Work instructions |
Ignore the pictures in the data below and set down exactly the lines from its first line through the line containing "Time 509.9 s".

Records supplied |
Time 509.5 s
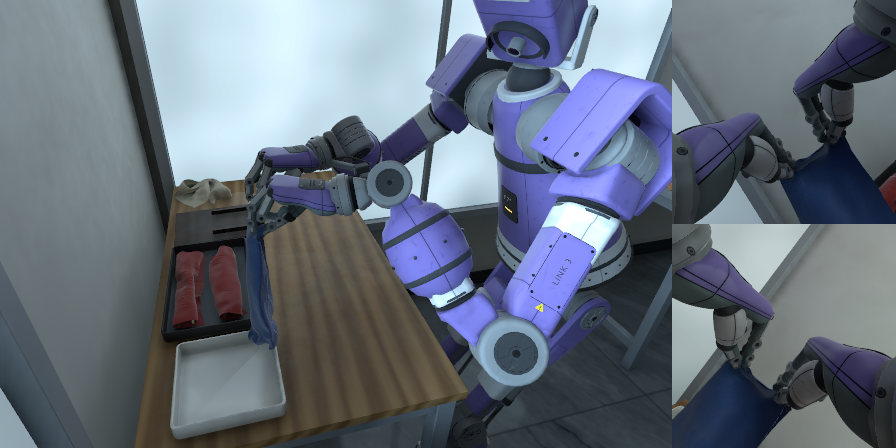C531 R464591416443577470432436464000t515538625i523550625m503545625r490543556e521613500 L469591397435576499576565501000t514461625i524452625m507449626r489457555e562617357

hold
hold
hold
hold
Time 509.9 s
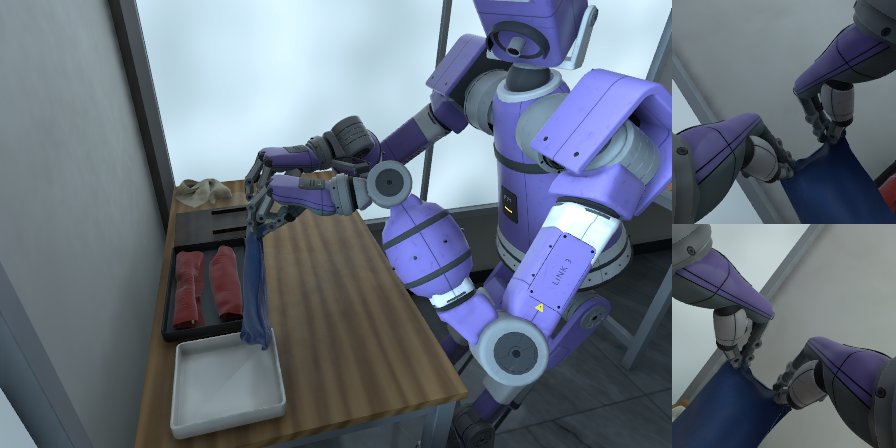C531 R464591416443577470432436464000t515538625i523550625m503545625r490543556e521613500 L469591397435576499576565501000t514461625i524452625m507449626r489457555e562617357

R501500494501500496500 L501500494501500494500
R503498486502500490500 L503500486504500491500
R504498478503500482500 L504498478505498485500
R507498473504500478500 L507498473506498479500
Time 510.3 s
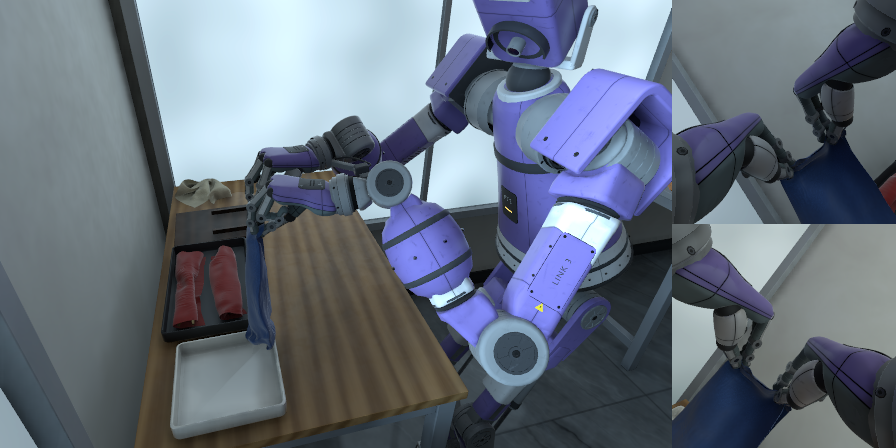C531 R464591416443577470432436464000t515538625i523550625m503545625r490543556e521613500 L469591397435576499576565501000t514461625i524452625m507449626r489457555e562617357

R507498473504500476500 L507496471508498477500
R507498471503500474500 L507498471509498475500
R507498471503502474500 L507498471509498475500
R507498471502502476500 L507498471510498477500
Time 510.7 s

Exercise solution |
Time 509.5 s
C531 R464591416443577470432436464000t515538625i523550625m503545625r490543556e521613500 L469591397435576499576565501000t514461625i524452625m507449626r489457555e562617357

hold
hold
hold
hold
Time 509.9 s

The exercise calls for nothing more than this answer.